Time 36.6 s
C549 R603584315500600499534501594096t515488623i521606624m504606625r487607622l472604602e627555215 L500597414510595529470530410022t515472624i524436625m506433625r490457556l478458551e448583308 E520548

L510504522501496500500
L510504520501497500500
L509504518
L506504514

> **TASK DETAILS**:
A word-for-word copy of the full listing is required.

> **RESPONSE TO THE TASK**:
Time 36.6 s
C549 R603584315500600499534501594096t515488623i521606624m504606625r487607622l472604602e627555215 L500597414510595529470530410022t515472624i524436625m506433625r490457556l478458551e448583308 E520548

L510504522501496500500
L510504520501497500500
L509504518
L506504514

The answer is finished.